Хайдик молчал. Пусть Вукович и симулирует, но даже если наполовину не притворяется, в шею его не вытолкаешь, тут Йолан права. А на остальное что сказать? Он в ту самую минуту, как пришел домой и этот плюгавка выскочил из постели, трясясь мелкой дрожью, уже понял, знал, кому придется поплатиться; что дело дохлое, как ни крути. И с тяжелым сердцем побрел на автобусную остановку, томясь недобрым опасением, почти уверенностью, что теперь тем более ничего не изменить. Но как же так? Вдруг неизвестно откуда в его постель, в дом, в его жизнь (спокойную, налаженную, размеренную жизнь, которая безвозвратно кончилась в эту ночь) сваливается какая-то ледащая мартышка, какой-то липнущий и умничающий, мухлюющий и оборавшийся сопляк, пустышка, а он, вместо того чтобы раздавить его, как червяка, соглашается: да, в его постели ему как раз и место, именно там и полагается ему хорошенько отдохнуть с прохладным компрессом на лбу? Как это могло получиться?! Нехорошее предчувствие овладело им. Вукович и вечером останется у них. И завтра тоже. Никогда уже больше от него не отвяжешься. Никогда.

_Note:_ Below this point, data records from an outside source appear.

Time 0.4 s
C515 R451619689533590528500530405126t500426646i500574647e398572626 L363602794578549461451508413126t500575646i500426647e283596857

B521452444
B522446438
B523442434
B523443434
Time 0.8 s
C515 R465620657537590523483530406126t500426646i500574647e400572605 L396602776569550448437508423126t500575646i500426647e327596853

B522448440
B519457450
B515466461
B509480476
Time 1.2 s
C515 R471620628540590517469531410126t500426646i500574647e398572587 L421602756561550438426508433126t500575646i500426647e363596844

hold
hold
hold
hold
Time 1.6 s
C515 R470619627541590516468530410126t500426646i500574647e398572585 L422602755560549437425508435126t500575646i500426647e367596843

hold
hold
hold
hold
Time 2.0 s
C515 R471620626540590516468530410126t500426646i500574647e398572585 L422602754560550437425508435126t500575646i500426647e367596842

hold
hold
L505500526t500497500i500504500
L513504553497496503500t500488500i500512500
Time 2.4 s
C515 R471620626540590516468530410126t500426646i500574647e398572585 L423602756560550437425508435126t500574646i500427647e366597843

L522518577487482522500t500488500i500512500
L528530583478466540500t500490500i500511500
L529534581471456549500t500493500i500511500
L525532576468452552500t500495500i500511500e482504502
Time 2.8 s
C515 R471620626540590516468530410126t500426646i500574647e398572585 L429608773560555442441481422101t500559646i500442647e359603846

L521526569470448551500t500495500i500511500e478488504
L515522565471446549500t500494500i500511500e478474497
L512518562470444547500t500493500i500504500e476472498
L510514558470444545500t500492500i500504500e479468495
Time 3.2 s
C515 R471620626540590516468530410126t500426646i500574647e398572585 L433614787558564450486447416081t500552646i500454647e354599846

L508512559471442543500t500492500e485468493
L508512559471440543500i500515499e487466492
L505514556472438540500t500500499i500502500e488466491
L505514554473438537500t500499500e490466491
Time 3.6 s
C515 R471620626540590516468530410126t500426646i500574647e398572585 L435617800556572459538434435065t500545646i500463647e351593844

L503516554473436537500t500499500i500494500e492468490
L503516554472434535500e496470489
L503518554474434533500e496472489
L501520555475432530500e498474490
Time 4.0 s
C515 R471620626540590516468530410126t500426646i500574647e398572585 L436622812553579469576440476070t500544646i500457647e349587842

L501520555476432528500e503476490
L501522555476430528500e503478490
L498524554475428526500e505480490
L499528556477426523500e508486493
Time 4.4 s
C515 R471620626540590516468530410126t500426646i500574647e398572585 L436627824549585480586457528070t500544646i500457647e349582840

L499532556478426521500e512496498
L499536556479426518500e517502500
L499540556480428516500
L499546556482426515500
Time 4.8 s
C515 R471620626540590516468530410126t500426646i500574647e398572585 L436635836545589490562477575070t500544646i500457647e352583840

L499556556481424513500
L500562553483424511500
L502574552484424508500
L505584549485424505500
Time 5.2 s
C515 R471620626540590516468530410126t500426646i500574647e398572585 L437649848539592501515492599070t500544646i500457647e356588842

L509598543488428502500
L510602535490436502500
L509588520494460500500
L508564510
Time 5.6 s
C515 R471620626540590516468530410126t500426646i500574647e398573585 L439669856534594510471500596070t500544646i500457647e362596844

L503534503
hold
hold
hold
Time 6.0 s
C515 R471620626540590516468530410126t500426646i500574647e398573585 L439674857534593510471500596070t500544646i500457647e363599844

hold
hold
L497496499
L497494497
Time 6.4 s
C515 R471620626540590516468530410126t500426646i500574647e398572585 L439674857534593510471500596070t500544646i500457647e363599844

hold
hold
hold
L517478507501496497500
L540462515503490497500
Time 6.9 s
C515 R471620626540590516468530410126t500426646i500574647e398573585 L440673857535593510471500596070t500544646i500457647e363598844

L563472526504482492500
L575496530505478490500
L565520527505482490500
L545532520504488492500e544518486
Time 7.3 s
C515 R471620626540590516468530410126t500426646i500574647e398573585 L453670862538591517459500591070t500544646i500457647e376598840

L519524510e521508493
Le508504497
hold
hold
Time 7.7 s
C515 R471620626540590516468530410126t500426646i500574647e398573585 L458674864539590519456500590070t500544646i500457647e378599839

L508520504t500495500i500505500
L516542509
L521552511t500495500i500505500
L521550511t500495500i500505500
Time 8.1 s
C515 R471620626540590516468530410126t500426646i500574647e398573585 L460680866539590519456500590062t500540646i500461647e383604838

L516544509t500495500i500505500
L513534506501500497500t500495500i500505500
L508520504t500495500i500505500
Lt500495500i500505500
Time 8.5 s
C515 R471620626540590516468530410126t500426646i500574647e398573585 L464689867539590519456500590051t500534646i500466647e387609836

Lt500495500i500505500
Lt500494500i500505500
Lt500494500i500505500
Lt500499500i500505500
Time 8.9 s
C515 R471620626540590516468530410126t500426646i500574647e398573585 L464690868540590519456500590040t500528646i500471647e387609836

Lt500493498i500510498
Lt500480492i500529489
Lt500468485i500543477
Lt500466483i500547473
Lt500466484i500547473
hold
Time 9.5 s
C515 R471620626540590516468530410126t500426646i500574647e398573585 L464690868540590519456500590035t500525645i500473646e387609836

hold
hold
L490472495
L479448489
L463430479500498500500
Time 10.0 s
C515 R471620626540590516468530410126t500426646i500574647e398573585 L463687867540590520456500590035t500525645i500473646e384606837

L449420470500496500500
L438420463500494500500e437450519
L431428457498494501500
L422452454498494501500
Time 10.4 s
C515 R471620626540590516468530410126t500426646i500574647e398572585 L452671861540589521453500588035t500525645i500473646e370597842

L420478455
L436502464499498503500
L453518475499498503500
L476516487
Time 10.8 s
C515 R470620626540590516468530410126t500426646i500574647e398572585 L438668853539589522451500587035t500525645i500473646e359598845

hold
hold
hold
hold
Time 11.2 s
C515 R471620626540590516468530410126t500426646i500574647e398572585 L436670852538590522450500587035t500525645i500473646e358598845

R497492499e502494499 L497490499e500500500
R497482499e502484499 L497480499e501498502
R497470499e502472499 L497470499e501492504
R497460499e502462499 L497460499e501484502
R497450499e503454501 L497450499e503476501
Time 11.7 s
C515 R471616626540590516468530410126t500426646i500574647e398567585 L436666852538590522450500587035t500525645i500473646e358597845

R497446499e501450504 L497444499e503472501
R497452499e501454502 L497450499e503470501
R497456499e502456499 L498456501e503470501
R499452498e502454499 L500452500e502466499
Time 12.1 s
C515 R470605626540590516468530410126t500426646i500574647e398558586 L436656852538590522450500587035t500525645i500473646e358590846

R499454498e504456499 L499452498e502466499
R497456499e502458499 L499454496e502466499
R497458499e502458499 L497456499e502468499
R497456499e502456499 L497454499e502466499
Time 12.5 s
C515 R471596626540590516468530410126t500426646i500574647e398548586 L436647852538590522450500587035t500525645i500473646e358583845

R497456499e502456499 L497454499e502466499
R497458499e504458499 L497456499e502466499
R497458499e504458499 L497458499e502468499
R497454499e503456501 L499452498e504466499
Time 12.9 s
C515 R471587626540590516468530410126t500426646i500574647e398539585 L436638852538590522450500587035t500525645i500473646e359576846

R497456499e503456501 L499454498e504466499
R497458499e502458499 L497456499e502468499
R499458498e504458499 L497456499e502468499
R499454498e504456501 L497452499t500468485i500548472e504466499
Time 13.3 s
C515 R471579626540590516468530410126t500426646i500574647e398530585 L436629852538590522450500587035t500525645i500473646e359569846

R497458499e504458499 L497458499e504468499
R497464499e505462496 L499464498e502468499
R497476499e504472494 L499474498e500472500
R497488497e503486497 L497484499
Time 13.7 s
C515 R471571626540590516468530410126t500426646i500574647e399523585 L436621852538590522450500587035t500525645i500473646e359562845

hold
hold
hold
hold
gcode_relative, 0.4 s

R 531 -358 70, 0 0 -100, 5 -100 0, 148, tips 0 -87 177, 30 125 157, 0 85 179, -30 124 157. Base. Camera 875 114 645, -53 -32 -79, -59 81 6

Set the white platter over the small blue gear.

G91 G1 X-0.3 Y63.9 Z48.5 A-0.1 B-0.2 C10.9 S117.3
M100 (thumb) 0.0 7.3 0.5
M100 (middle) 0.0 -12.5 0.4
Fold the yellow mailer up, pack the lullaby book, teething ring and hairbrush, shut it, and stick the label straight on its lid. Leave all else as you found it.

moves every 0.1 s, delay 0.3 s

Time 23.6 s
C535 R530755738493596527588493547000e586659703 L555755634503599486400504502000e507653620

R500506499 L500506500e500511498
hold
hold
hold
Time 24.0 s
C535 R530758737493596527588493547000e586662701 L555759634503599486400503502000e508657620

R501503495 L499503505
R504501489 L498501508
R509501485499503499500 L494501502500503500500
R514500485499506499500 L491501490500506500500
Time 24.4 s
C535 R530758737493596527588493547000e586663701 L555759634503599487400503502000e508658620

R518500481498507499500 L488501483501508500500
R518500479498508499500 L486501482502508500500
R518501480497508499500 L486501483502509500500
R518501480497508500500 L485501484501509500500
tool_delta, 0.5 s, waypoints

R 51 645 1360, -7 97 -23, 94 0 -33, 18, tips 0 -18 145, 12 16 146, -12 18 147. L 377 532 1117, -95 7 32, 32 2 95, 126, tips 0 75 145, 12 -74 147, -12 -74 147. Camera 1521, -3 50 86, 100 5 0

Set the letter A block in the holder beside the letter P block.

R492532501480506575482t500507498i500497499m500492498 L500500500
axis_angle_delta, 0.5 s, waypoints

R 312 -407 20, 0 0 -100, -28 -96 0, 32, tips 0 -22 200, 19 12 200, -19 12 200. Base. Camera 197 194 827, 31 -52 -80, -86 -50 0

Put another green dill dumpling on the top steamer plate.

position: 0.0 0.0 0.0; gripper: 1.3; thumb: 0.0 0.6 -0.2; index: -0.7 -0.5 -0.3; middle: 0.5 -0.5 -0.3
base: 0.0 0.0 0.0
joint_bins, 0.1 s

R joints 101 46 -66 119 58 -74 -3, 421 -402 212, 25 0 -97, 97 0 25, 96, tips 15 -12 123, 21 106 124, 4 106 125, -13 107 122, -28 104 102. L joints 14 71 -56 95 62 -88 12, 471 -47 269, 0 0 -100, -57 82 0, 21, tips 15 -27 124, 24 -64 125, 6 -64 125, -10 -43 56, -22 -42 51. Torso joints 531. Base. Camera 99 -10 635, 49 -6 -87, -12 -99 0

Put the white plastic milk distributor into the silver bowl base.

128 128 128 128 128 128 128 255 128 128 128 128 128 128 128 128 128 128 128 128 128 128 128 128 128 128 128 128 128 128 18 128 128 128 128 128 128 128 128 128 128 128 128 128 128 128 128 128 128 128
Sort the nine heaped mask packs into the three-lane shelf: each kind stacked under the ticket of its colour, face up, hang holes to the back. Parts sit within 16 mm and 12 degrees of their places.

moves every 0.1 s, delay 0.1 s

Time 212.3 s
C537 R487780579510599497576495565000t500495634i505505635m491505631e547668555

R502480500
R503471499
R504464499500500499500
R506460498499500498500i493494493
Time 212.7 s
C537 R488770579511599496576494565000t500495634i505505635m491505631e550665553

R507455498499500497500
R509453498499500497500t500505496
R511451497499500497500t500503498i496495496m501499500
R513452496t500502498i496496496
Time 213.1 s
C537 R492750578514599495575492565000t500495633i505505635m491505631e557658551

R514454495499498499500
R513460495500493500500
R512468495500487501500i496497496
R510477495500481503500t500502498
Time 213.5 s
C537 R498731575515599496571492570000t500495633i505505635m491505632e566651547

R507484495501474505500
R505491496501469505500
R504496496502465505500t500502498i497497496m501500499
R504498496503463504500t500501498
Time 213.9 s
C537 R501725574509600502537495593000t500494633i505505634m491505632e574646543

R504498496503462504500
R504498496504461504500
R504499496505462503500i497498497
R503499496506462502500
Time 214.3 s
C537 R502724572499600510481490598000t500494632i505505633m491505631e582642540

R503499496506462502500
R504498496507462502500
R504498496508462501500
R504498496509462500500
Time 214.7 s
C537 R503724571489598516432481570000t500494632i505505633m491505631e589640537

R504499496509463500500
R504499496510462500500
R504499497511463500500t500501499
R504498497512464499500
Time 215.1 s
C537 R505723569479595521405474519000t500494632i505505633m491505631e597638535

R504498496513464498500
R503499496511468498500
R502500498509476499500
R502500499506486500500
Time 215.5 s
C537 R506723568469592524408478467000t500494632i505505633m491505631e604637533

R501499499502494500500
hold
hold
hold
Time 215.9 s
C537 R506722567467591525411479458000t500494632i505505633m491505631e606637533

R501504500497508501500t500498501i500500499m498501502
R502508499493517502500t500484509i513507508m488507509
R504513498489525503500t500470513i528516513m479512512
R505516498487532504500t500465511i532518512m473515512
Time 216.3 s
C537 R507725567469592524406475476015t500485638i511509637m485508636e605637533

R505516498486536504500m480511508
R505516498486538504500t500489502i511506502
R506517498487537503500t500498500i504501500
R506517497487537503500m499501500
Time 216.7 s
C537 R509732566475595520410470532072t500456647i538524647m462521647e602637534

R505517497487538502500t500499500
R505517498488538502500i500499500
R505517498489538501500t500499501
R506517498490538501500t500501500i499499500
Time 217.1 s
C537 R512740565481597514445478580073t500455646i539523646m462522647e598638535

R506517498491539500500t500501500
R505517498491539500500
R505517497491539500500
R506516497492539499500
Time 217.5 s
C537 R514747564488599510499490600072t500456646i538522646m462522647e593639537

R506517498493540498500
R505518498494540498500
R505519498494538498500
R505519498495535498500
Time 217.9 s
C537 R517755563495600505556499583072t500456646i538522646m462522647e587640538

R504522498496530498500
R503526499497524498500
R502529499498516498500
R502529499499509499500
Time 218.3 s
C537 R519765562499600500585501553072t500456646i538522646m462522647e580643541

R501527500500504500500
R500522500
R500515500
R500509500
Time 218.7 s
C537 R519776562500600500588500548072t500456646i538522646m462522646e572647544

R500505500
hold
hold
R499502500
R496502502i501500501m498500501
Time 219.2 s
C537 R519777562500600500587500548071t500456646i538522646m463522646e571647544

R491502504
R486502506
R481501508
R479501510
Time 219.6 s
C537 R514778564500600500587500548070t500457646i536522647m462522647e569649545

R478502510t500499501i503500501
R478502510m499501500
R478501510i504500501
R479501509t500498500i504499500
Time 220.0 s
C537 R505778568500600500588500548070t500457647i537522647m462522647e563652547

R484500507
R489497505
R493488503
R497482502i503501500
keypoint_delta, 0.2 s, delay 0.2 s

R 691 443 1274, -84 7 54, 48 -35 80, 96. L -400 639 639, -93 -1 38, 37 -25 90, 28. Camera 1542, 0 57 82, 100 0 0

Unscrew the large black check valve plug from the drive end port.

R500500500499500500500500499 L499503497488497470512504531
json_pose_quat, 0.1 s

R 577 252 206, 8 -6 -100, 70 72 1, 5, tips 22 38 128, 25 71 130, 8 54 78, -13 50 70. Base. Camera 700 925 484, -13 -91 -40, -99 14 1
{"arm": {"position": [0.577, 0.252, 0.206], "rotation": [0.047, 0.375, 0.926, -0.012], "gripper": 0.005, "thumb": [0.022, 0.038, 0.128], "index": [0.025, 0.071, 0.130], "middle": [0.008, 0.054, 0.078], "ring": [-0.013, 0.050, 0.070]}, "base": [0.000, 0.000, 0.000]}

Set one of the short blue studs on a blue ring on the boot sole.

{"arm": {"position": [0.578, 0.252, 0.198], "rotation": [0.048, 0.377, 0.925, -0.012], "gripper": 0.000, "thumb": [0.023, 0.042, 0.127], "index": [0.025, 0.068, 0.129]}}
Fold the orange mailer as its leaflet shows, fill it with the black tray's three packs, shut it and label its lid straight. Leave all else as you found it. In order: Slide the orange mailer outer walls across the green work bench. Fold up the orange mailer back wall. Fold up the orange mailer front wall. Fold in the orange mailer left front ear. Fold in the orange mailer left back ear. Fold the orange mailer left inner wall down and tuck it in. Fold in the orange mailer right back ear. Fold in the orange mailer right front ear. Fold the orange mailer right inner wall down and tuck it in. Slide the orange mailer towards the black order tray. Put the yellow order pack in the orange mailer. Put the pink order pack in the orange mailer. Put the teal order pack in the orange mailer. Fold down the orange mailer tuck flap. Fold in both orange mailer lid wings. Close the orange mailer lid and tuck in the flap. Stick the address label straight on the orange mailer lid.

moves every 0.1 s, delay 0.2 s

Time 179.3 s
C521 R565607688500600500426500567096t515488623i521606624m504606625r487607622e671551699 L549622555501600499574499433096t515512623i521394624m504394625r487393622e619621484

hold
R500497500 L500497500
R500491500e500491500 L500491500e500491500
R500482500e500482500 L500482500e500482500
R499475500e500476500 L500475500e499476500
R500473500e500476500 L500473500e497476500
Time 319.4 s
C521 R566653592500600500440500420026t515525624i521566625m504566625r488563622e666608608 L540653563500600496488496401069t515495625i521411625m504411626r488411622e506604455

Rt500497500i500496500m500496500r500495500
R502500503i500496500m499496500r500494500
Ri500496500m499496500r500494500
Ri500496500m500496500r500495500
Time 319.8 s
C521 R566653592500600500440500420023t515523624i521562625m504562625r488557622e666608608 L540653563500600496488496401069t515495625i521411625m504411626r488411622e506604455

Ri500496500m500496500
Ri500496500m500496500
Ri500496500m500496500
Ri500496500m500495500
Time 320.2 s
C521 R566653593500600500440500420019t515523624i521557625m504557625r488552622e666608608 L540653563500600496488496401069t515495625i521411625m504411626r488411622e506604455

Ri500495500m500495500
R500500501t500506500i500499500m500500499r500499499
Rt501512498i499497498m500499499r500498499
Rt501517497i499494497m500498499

Автобус подошел, и Хайдик, вздрогнув, вернулся к действительности. По порядку стал соображать, что надо сделать. Во-первых, Йошка Фекете. Во-вторых, завгар. Йошка согласится, наверное, подменить, только б дома его застать, пока свои утренние пятьдесят грамм не принял, иначе он тоже не ездок. Этого Йошку на полгода перевели в гараж за какую-то левую работу, но наказание уже истекало, и последнее время он все вздыхал, в Ниредьхазу бы скатать, чувиха там одна, а Хайдику как раз в Ниредьхазу сегодня, так что подменит с радостью, только завгару запудрить получше мозги, пока путевки не выписал. Ладно, наврет что-нибудь, не правду же выкладывать. У тестя был на именинах. Нет, лучше сын родился у сестры: более уважительный повод для выпивки Гладко не сойдет, а то и вовсе не выйдет, строг больно шеф. Ну, да ничего. Не выйдет так не выйдет. Только не поджиматься, свободней чувствовать себя. Проигрывать надо уметь. На риск идти — дерзко, безбоязненно! и блефовать, если карта не та. Главное — не вешать нос. Кто смел, тот и съел!